Toujours concernant les prix, il faut reconnaître que le fret a beaucoup augmenté…
C’est vrai, mais la dévaluation de la roupie est venue s’ajouter à la hausse du coût de fret largement. En Thaïlande, le fret était de l’ordre de USD 3 500 en juin de cette année. Il est actuellement de USD 4 500. Il y a moins de conteneurs qui arrivent en raison de la pandémie, ce qui entraîne une hausse du prix des conteneurs. Voyez vous-même, on sait que le fret a augmenté et on ajoute la dévaluation de la roupie. C’est comme si vous mettez du sel sur une blessure…

Que faudrait-il faire ?
Il faudra arrêter la dévaluation de la roupie et abolir la taxe de Rs 2 sur les produits pétroliers. L’essence et le diesel sont déjà surtaxés.

Vous avez dû lire que la Banque mondiale considère que la roupie est surévaluée par 30 ou 40%…
J’ai lu récemment une déclaration de lord Desai qui affirme que les instances comme la Banque mondiale font des recommandations.
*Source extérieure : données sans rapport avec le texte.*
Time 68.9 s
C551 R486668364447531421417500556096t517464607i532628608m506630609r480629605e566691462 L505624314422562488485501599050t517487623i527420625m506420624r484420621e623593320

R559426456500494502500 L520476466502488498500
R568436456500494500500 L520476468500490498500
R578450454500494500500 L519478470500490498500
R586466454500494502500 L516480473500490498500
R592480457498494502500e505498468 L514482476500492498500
C’est à chaque gouvernement de voir si ces recommandations sont adaptées à son pays. Ils peuvent faire les suggestions qu’ils veulent, mais c’est à vous de voir ce qui est bon pour votre pays.

Vous êtes aussi dirigeant d’une “credit union”. Comment se porte l’épargne en ce moment ?
Le taux d’épargne est très minime. Les gens n’ont pas suffisamment d’argent pour épargner. À la base, les Credit Unions reçoivent des contributions qui sont placées à la banque. Aujourd’hui, le taux d’intérêt est trop faible. Je prends l’exemple de mon association. Nous avons quelque Rs 10 millions de Fixed Deposits” dans les banques. Cela nous rapportait Rs 800 000 il y a dix ans. Aujourd’hui, ces Rs 10 millions ne rapportent que Rs 125 000 d’intérêts. Toutes les Credit Unions vont craquer dans les années à venir. Nous n’arrivons pas à aider les membres comme il le faut.

Cette semaine a été marquée par la première phase de la réouverture des frontières. Qu’en pensez-vous ?
C’est bon qu’on ait commencé à rouvrir les frontières. Cependant, le nombre de tests de Covid effectués par jour n’est pas suffisant. Il faut faire davantage de tests afin de dépister plus de malades. Dans les 1 800 et 2 000 tests effectués par jour, on a une moyenne de 20 à 30 cas. Si on doublait le nombre de tests, on aurait pu relever plus de malades de la société et leur donner les soins nécessaires. On devrait faire le maximum de tests.
Concernant les vaccins, les gens font la queue pour le faire. Les autorités auraient dû s’assurer non seulement qu’il y a suffisamment de vaccins, mais auraient dû accélérer la campagne de vaccination avec de toucher le plus grand nombre de personnes le plus vite possible.